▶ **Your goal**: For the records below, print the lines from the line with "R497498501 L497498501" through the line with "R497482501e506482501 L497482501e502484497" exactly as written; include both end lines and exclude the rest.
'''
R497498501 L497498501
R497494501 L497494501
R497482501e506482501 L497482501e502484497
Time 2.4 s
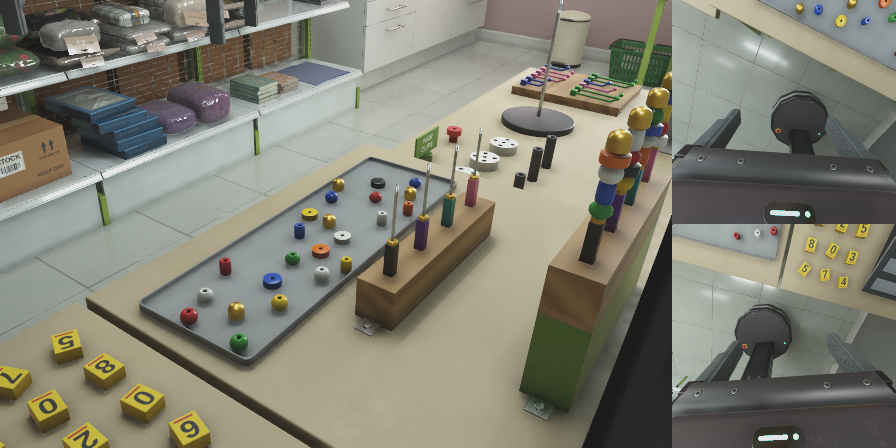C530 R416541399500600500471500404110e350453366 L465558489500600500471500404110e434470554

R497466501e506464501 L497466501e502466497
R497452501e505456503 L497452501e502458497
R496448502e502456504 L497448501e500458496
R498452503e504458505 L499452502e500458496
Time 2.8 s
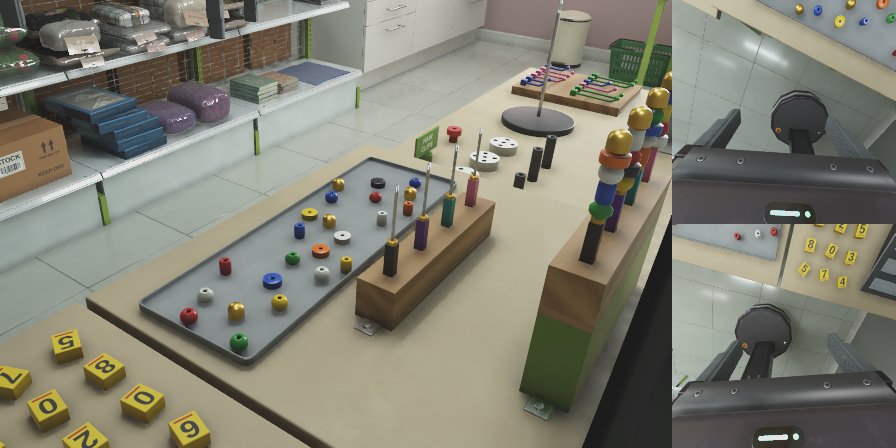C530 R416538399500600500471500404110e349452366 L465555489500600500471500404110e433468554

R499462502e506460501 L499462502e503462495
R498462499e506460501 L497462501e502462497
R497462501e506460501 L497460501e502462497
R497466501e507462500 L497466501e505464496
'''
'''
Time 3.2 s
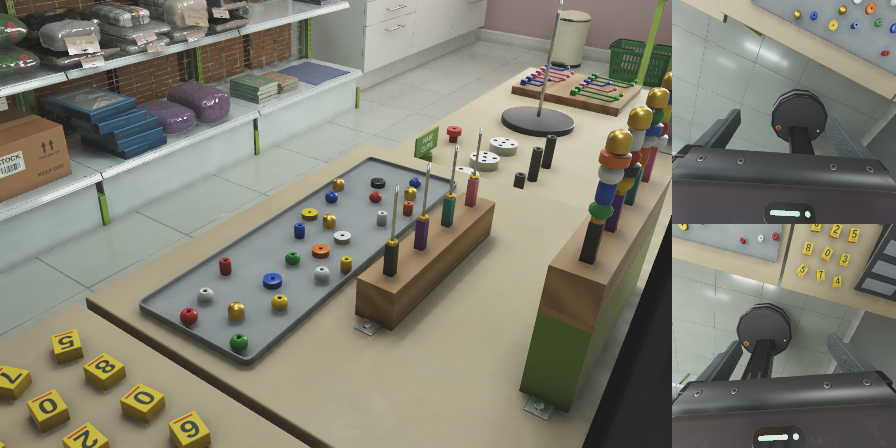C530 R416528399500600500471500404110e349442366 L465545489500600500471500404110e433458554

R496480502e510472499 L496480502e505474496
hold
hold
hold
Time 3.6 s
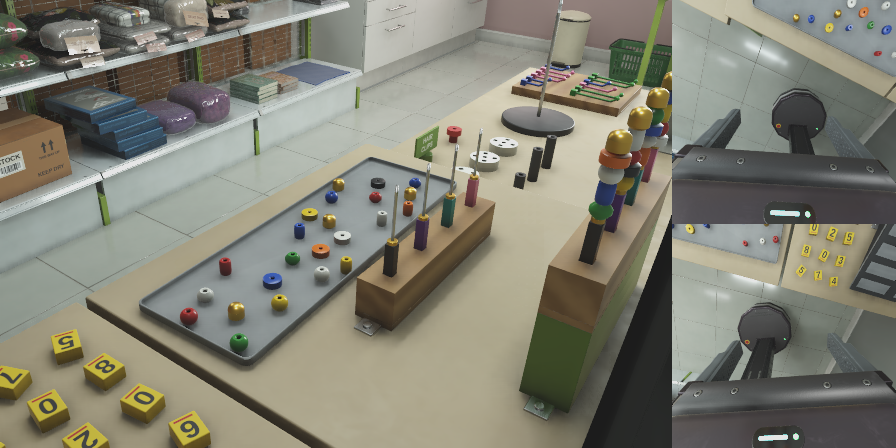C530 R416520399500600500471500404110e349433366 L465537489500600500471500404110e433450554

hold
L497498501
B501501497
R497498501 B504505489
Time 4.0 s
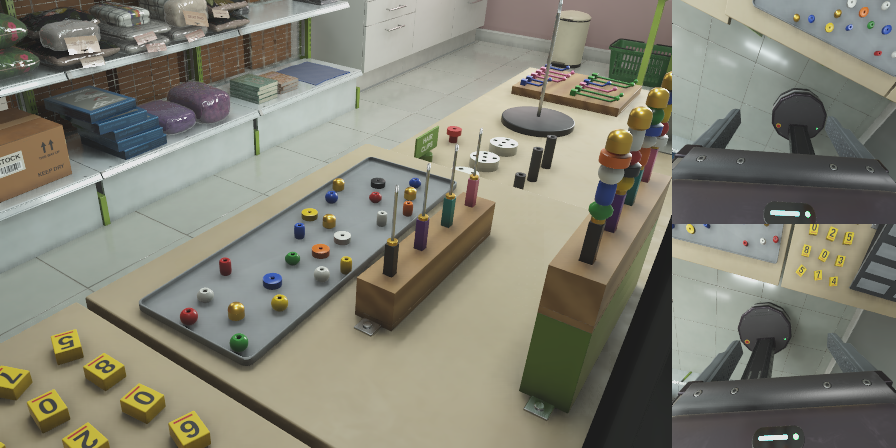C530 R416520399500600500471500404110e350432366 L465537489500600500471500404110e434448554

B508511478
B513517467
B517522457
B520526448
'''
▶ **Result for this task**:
R497498501 L497498501
R497494501 L497494501
R497482501e506482501 L497482501e502484497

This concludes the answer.